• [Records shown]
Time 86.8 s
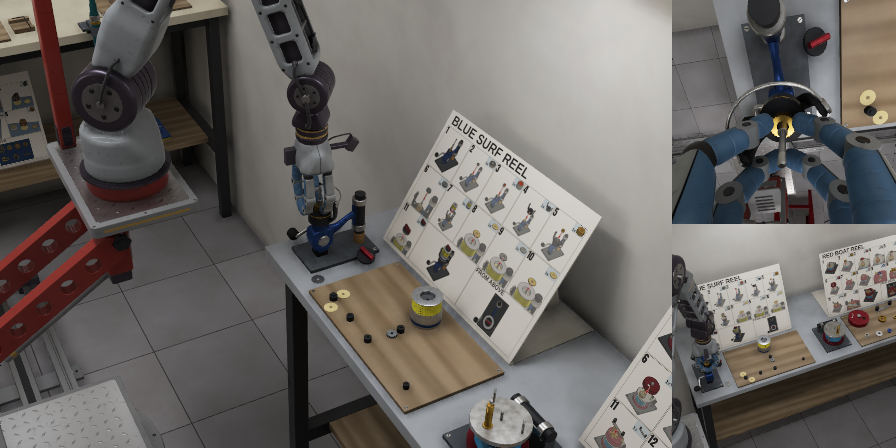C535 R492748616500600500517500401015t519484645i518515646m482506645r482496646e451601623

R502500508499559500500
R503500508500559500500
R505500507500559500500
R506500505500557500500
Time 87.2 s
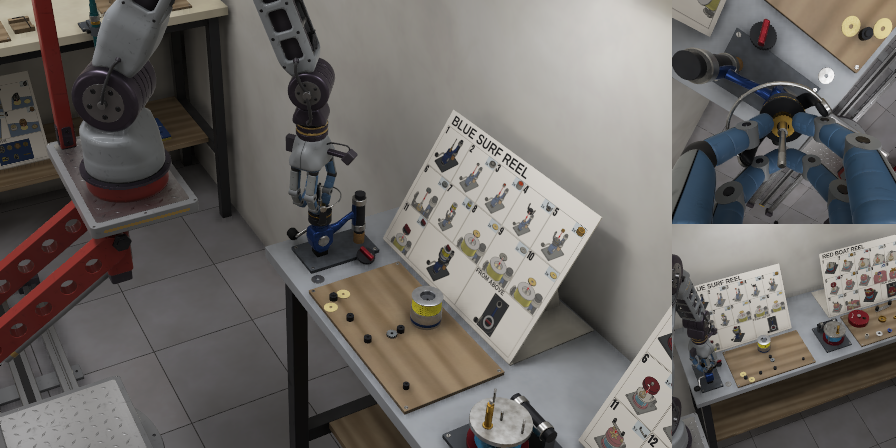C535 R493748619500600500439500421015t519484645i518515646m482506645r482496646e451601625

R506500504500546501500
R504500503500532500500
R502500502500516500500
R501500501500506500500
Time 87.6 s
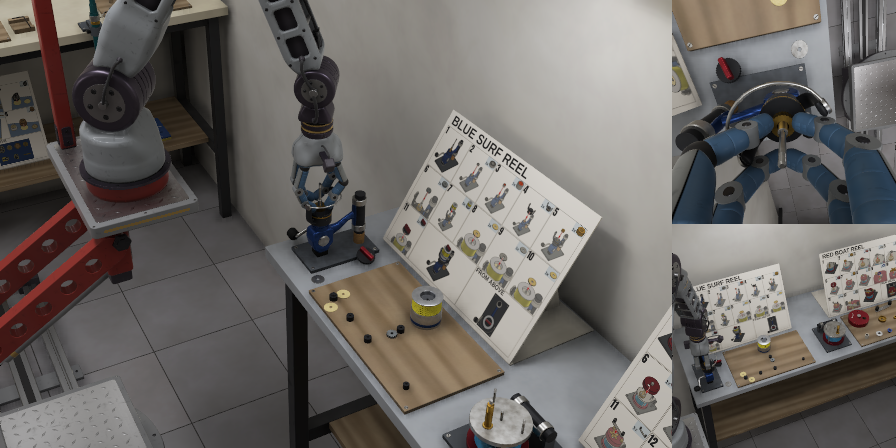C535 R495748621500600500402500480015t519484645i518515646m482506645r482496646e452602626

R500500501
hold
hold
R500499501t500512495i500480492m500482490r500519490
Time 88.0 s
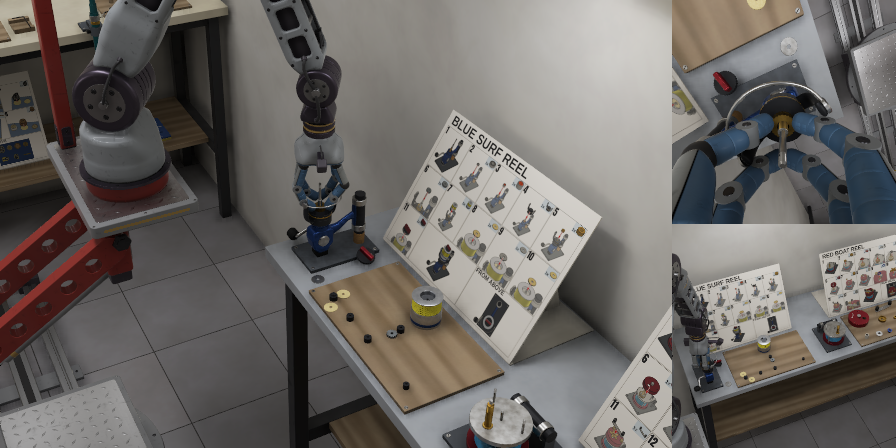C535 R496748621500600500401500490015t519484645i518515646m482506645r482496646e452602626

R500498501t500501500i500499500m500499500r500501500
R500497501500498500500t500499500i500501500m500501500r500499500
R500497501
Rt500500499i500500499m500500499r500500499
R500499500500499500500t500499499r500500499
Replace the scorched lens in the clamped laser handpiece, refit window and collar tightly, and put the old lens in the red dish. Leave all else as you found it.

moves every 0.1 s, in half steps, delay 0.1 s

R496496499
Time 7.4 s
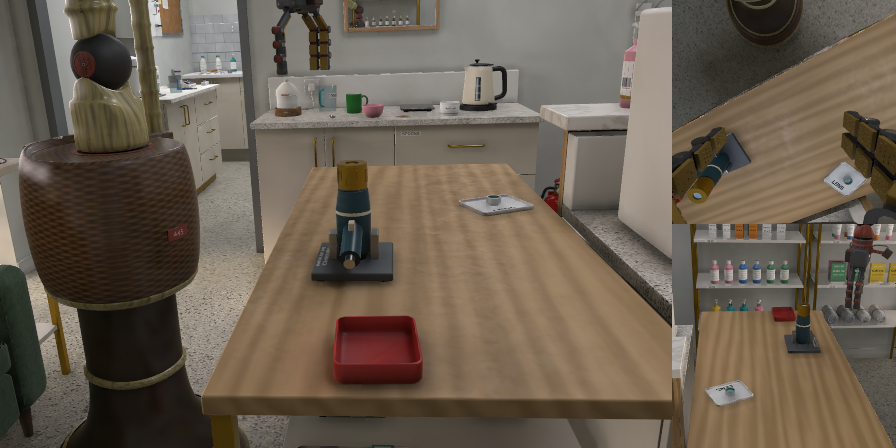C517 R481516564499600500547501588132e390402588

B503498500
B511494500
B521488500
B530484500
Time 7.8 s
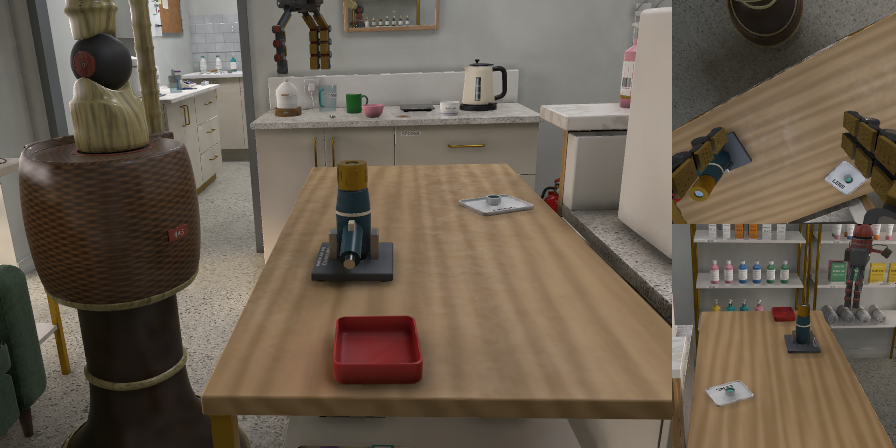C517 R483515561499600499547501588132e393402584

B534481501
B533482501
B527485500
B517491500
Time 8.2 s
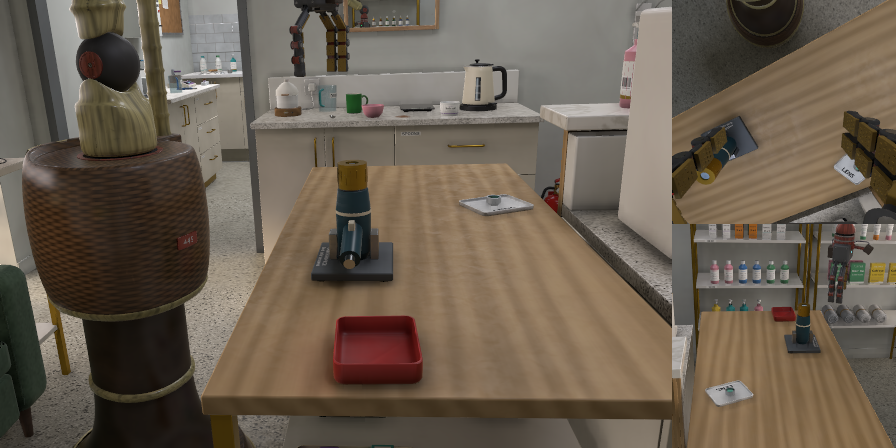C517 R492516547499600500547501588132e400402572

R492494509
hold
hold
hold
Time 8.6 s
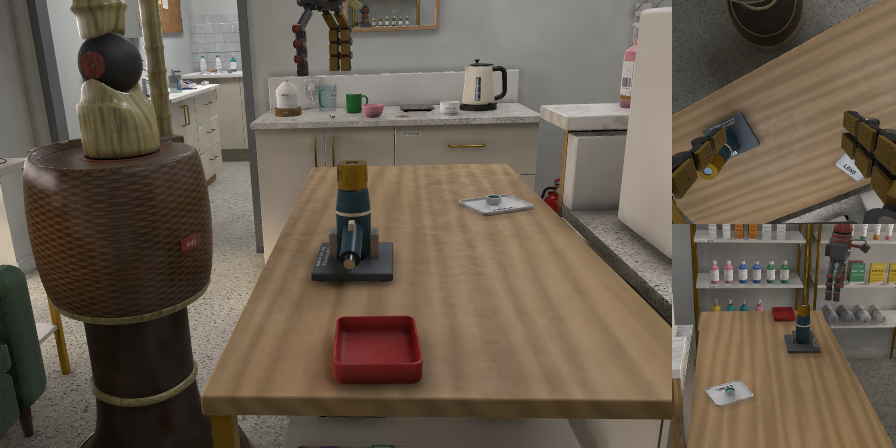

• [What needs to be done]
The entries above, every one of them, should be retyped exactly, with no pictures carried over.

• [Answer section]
Time 86.8 s
C535 R492748616500600500517500401015t519484645i518515646m482506645r482496646e451601623

R502500508499559500500
R503500508500559500500
R505500507500559500500
R506500505500557500500
Time 87.2 s
C535 R493748619500600500439500421015t519484645i518515646m482506645r482496646e451601625

R506500504500546501500
R504500503500532500500
R502500502500516500500
R501500501500506500500
Time 87.6 s
C535 R495748621500600500402500480015t519484645i518515646m482506645r482496646e452602626

R500500501
hold
hold
R500499501t500512495i500480492m500482490r500519490
Time 88.0 s
C535 R496748621500600500401500490015t519484645i518515646m482506645r482496646e452602626

R500498501t500501500i500499500m500499500r500501500
R500497501500498500500t500499500i500501500m500501500r500499500
R500497501
Rt500500499i500500499m500500499r500500499
R500499500500499500500t500499499r500500499
Replace the scorched lens in the clamped laser handpiece, refit window and collar tightly, and put the old lens in the red dish. Leave all else as you found it.

moves every 0.1 s, in half steps, delay 0.1 s

R496496499
Time 7.4 s
C517 R481516564499600500547501588132e390402588

B503498500
B511494500
B521488500
B530484500
Time 7.8 s
C517 R483515561499600499547501588132e393402584

B534481501
B533482501
B527485500
B517491500
Time 8.2 s
C517 R492516547499600500547501588132e400402572

R492494509
hold
hold
hold
Time 8.6 s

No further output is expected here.